Vor der Communion spricht der Priester zwar dreimal: ,, O du Lamm Gottes, welches du hinwegnimmst die Sünden der Welt!" aber er ruft nicht, wie sonst, ,, etbarme dich unser!" und schlägt nicht an seine Brust, sondern fleht: ,, gib ihnen die Ruhe, gib ihnen die ewige Ruhe!" damit wir erkennen, daß das Blut des unschuldigen Lammes eigentlich für das Heil der Verstorbenen und zur Minderung ihrer Leiden gleichsam ausgegossen werde. Das Gebeth um den Frieden wird nicht gebethet, der Kuß wird nicht unter der Priesterschaft ausgetheilt, weil sich dieses Gebeth und dieser Kuß auf den Frieden der noch streitenden Kirche beziehen, und die Abgestorbenen noch nicht in die Ruhe eingegangen sind und den Kuß der gänzlichen Versöhnung mit Gott bekommen haben.

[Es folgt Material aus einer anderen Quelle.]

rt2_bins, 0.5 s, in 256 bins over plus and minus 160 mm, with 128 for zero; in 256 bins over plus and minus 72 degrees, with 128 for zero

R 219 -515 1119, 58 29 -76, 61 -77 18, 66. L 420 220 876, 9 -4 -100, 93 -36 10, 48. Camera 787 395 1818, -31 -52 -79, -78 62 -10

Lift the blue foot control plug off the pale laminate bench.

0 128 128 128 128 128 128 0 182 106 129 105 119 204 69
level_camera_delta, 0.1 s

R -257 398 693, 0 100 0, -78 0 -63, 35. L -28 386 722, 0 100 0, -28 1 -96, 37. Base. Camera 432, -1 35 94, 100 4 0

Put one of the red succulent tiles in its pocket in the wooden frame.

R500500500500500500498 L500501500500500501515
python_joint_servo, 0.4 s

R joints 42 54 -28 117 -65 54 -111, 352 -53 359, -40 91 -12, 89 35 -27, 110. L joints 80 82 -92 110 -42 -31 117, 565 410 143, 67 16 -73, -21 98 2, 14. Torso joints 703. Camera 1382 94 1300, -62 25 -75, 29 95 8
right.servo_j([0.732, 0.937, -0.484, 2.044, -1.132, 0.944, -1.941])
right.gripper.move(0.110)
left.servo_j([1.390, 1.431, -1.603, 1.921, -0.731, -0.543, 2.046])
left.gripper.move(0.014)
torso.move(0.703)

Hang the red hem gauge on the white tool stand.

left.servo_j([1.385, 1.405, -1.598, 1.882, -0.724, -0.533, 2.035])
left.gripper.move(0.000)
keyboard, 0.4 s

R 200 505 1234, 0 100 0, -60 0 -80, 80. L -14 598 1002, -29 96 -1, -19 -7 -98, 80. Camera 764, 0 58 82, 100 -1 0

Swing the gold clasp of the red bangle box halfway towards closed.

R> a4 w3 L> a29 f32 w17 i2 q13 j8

Am Ende des Opfers wird nicht das feierliche Ite, missa est gesagt, sondern mit trauernder Stimme geflebt: Requiescant in pace. ,, Laß sie ruhen im Frieden!" Um was der Priester beim Anfang der heiligen Messe flehte, darum bittet er auch Gott am Ende derselben, daß Gott ihnen die Ruhe geben wolle, daß Gottes Liebe und Friede sich über sie ausgieße, ihre Leiden lindere und verkürze.
Es wird über das Volk der Segen nicht gegeben, alle zu warnen, daß der geringste Fehler, die kleinste Sünde ein Hinderniß sey, von Gott gänzlich mit dem Segen beseligt zu werden, sowie es den Seelen geht, die wegen einiger Unvollkommenheiten von dem Ueberflusse des Segens noch einige Zeit entfernt sind.